Gloomy scenarios for Italy in the 57th Censis report on the social situation of the country.

According to the report, released today, in 2040 couples with children will decrease to represent 25.8% of the total and single-person families will increase to 9.7 million (37%).

Not only that: in less than 20 years, Italian families made up of elderly people will become almost 60% (5.6 million).

And again, according to estimates, in 2040 10.3% of elderly people will continue to have disability problems.

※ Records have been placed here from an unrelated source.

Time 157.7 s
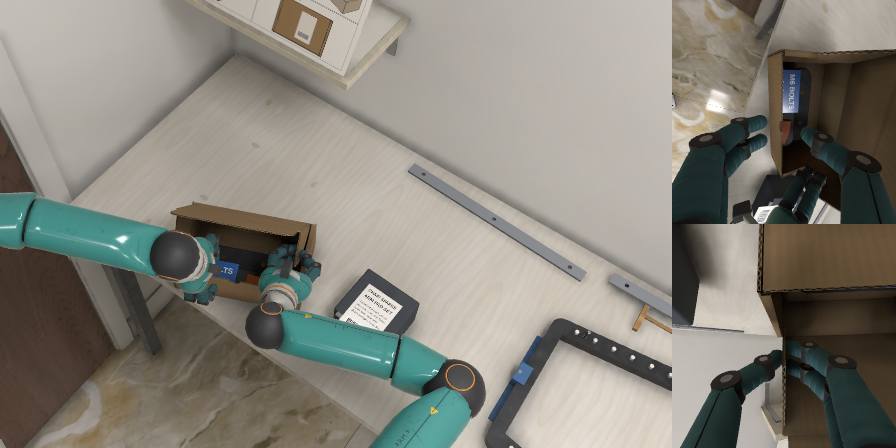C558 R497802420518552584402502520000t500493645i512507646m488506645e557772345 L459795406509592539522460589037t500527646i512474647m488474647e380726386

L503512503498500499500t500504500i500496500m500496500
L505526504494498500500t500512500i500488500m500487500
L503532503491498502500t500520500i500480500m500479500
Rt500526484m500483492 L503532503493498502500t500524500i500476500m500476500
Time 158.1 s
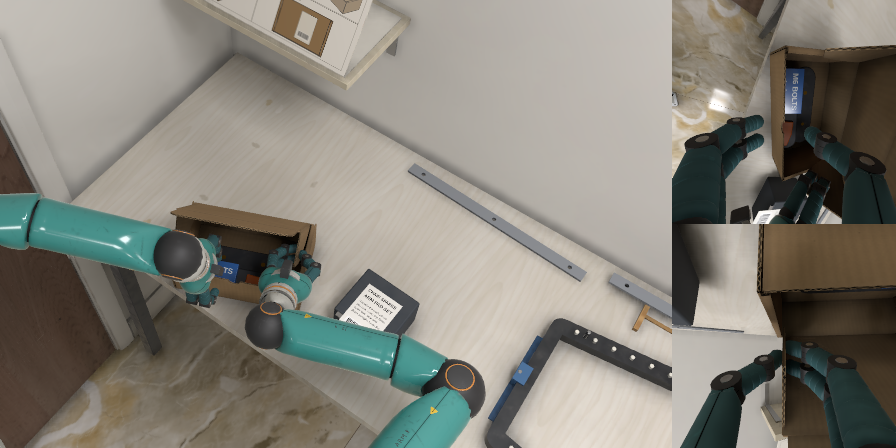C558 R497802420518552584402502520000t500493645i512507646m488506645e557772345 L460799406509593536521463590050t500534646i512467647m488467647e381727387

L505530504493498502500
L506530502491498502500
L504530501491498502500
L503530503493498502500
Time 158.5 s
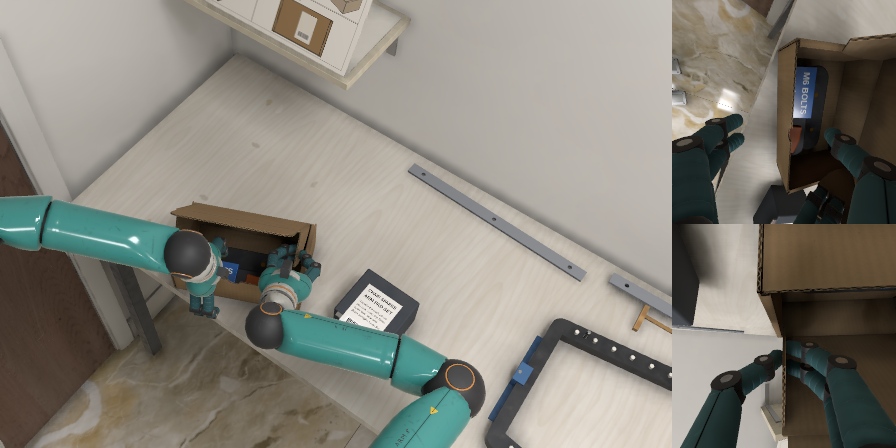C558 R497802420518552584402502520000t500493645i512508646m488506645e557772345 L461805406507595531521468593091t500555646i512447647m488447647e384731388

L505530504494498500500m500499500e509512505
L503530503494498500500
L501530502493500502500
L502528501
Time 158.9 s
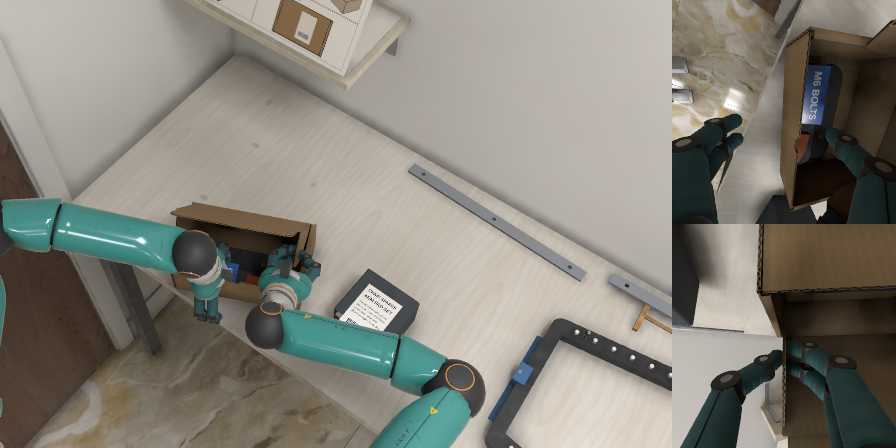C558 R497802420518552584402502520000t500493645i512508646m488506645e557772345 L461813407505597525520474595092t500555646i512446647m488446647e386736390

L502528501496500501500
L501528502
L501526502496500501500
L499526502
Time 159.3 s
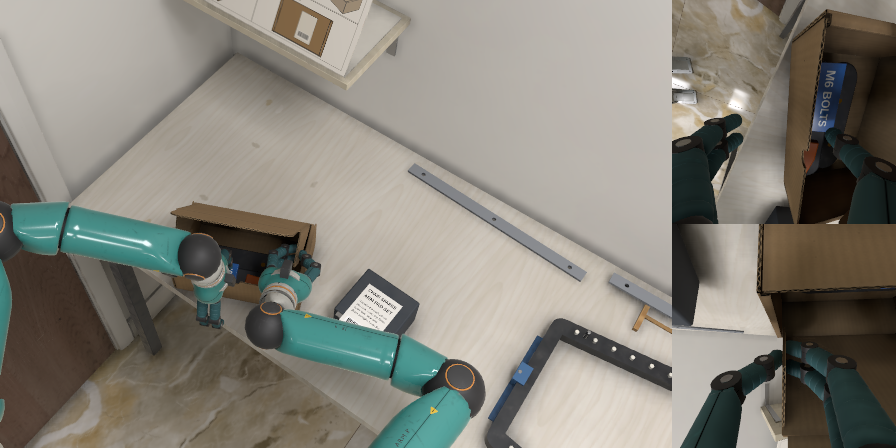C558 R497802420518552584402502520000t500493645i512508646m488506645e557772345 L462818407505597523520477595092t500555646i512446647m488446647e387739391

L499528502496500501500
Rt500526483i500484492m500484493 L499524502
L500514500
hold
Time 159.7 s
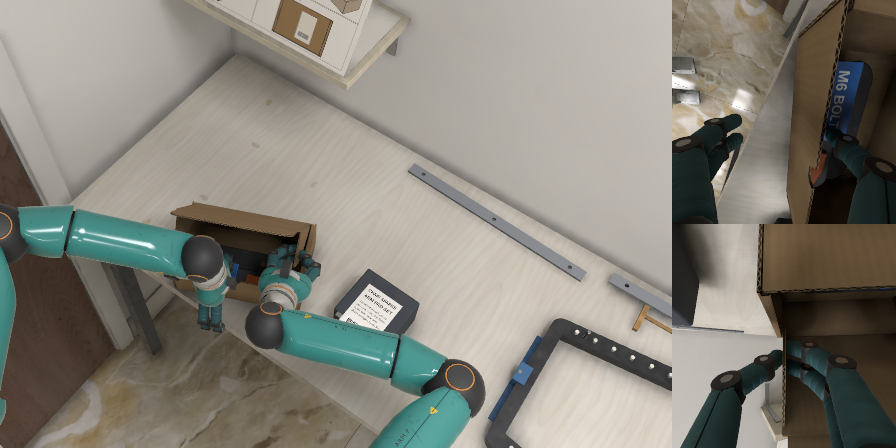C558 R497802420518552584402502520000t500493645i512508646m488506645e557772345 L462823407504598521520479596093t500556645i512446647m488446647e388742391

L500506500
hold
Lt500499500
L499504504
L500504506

The elderly today represent 24.1% of the overall population and in 2050 there will be 4.6 million more: they will reach a weight of 34.5% of the total population and will be increasingly childless and increasingly alone.

The report also highlights how in 2050, therefore in less than thirty years, Italy will have lost a total of 4.5 million residents, as if the two largest cities, Rome and Milan, were to disappear.

The demographic decline will be the result of a decrease of 9.1 million people under 65 and a simultaneous increase of 4.6 million people over 65.

Faced with this far from rosy horizon, however, Censis highlights a sort of general underestimation of the problems, with Italians appearing as "sleepwalkers" and "blind to omens".

«Some economic and social processes that are largely predictable in their effects - we read in the report - seem removed from the country's collective agenda, or are in any case underestimated. Although their impact will be disruptive to the stability of the system, ignorance in the face of dark omens translates into guilty irresolution."

In short, Italian society seems to be "affected by sleepwalking, plunged into a deep sleep of the rational calculation that would be needed to deal with structural dynamics with disastrous outcomes".